Mendagri Berharap Para Elit di Aceh Bisa Mengerti
jpnn.com - JAKARTA – Menteri Dalam Negeri (Mendagri) Gamawan Fauzi berharap kerelaan hati pemerintah Aceh dan DPR Aceh, untuk sedikit berbesar hati menerima usulan pemerintah pusat, agar tiga aturan turunan dari Undang-Undang Nomor 11 tahun 2006 tentang Pemerintahan Aceh, dapat segera disahkan.
Pasalnya, masa bakti pemerintahan periode Susilo Bambang Yudhoyono (SBY) sudah akan berakhir 20 Oktober mendatang. Sementara isu krusial yang hingga kini masih menjadi perdebatan, tak juga mencapai titik temu. Padahal hanya tinggal terkait dua hal saja.
“Saya masih berusaha selesai di kabinet ini. Kan masih ada 35 hari lagi. Kalau mau berunding, itu kan hanya tinggal dua poin, yaitu pembagian hasil terkait minyak lepas pantai dan soal pertanahan. Jadi kita berharap ada kerelaan agar bisa segera disahkan,” ujar Gamawan di Jakarta, Senin (15/9).

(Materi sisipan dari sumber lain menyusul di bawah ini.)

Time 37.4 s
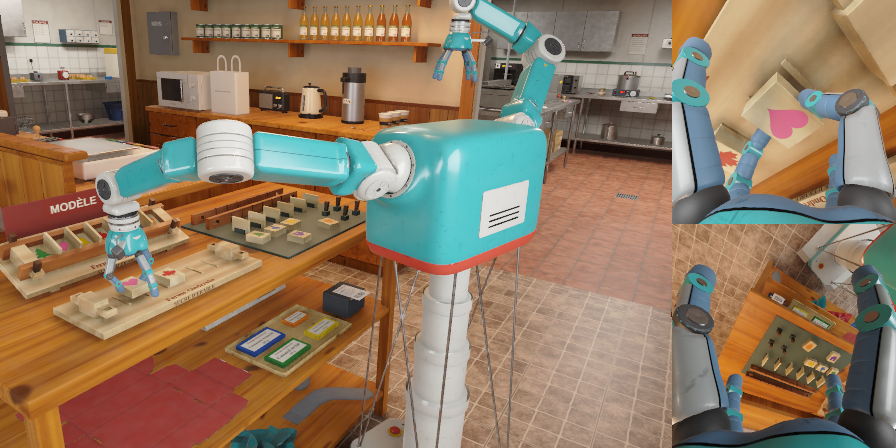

Menurut Gamawan, jika pemerintahan di Aceh membuka diri, maka Kemendagri siap kapan saja melakukan perundingan kembali. Karena intinya pemerintah pusat ingin segera mensyahkan tiga rancangan aturan yang ada.
Yaitu Rancangan Peraturan Pemerintah (RPP) Kewenangan Pemerintah, RPP Minyak dan Gas (Migas), serta Rancangan Peraturan Presiden (Perpres) Peralihan kantor Badan Pertanahan Nasional (BPN) di Aceh.
“Kalau (dua isu krusial) sudah disepakati, tinggal saya kirim ke Presiden untuk ditandatangani. Jadi kita sangat-sangat berharap. Aceh sudah diistimewakan dari sejumlah daerah lain, jadi tolonglah pengertian teman-teman di Aceh,” katanya.
Menurut Gamawan, isu krusial terkait pertanahan pemerintah pusat telah berbesar hati memberi kewenangan bagi pemerintah Provinsi Aceh mengelola sebelas kewenangan. Sementara daerah-daerah lain di Indonesia hanya diberi sembilan kewenangan.
“Dalam 11 kewenangan yang diserahkan itu juga terkait Hak Guna Usaha (HGU) dan Hak Guna Bangunan (HGB). Dua kewenangan ini kan gemuk. Tapi (Aceh hingga saat ini, red) tetap tidak mau,” katanya.